Grocery prices keep straining household budgets
The U.S. Department of Agriculture expects the pressure to continue through 2026. Its April food price outlook forecast overall food prices to rise 2.9% this year, with food-at-home prices up 2.4% and restaurant prices up 3.6%. The agency projected particularly steep increases for sugar and sweets, nonalcoholic beverages and fresh vegetables.
Those increases are forcing families to make smaller, quieter adjustments: fewer impulse purchases, more store-brand items, less meat, fewer snacks and fewer restaurant meals. The result is an affordability crisis that shows up not only in economic data, but also in changed shopping habits.
The strain has appeared in federal household surveys as well. The U.S. Census Bureau said its latest Household Trends and Outlook Pulse Survey data continued tracking food sufficiency, household expenses and other measures of financial stress, offering a window into how families are managing basic needs.
Community organizations have reported similar pressure. In the Federal Reserve’s April Beige Book community summaries, nonprofit and local leaders said lower-income households continued to struggle with necessities, according to Federal Reserve community perspectives collected from districts across the country.
Years of high costs changed how families shop
The current moment follows several years of warnings that food costs were altering consumer behavior. In 2025, Reuters reported grocery prices had posted a notable monthly decline as egg prices fell, but the relief was uneven and did not erase the larger increase families had absorbed since 2020.
Earlier research also showed the persistence of the problem. An Urban Institute report on food affordability in 2024 found many households faced continuing challenges paying for groceries or meals even after the pace of inflation slowed.
The issue has become politically and economically central because food is one of the most visible prices consumers encounter. A Brookings Institution analysis said rising costs across major household expenses are helping make affordability a defining issue in 2026.

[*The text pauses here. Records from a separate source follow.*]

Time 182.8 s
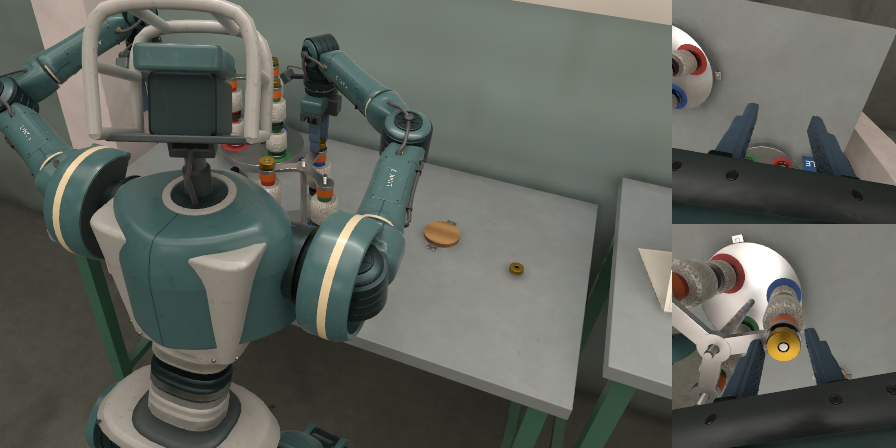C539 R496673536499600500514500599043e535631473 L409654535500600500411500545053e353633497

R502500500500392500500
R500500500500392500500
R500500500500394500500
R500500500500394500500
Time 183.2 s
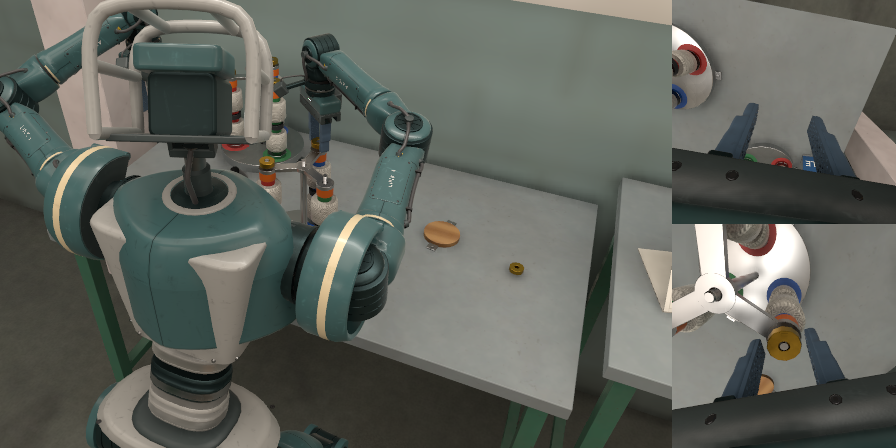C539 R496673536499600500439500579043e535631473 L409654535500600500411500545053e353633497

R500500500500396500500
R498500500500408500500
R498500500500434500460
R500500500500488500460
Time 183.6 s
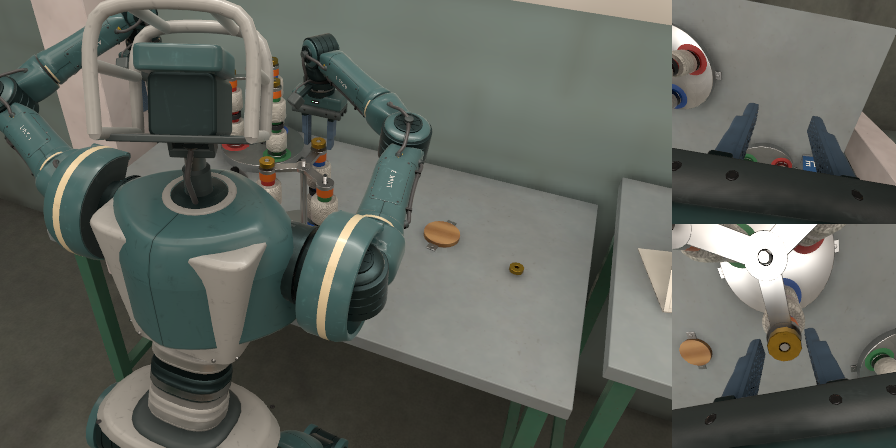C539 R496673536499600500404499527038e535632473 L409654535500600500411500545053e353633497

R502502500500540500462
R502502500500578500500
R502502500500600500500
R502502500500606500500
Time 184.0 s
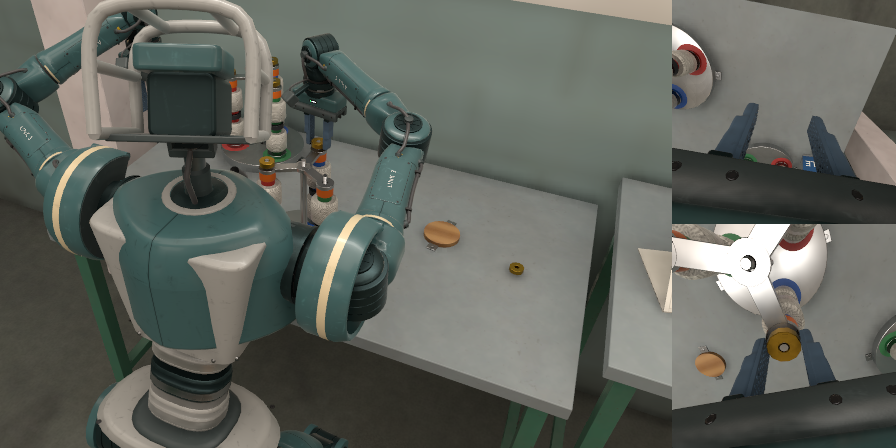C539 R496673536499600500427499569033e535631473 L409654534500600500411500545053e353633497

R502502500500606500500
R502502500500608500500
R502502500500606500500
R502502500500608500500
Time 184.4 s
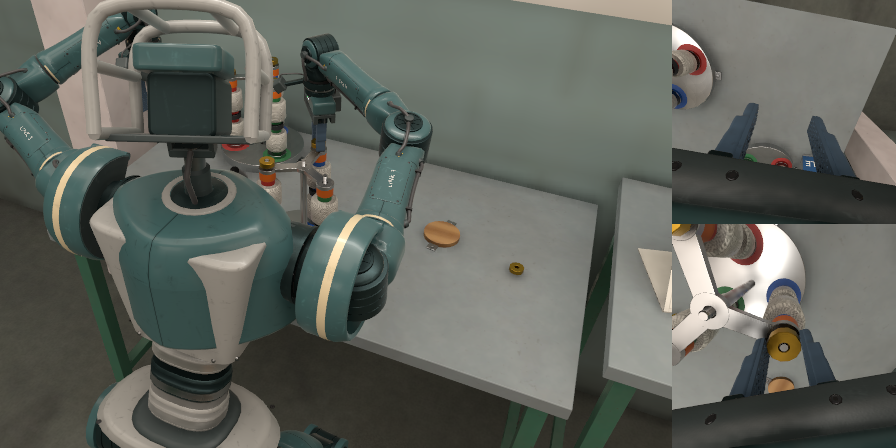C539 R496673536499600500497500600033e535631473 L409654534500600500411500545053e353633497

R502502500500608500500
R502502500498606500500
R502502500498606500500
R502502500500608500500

Economists often point out that slowing inflation does not mean falling prices. For families, that distinction can feel academic: A grocery bill that rises more slowly is still rising, and the higher base leaves little room for error when rent, utilities, child care and debt payments are also competing for income.
Food companies and retailers have tried to appeal to budget-conscious shoppers with value lines, discounts and loyalty programs. But many families remain focused on essentials, buying fewer premium products and stretching meals further. For low-income households, the trade-offs can be more severe, including skipped meals or increased reliance on food banks.
The outlook offers limited relief. Some categories may fall, and egg prices are expected to ease as supply recovers. But USDA forecasts suggest broad food costs will keep moving higher in 2026, meaning the affordability crisis is likely to remain a household reality even if headline inflation improves.
Until wages and household income catch up with the cumulative rise in food costs, grocery prices will remain one of the clearest signs of how deeply the affordability crisis is affecting American families.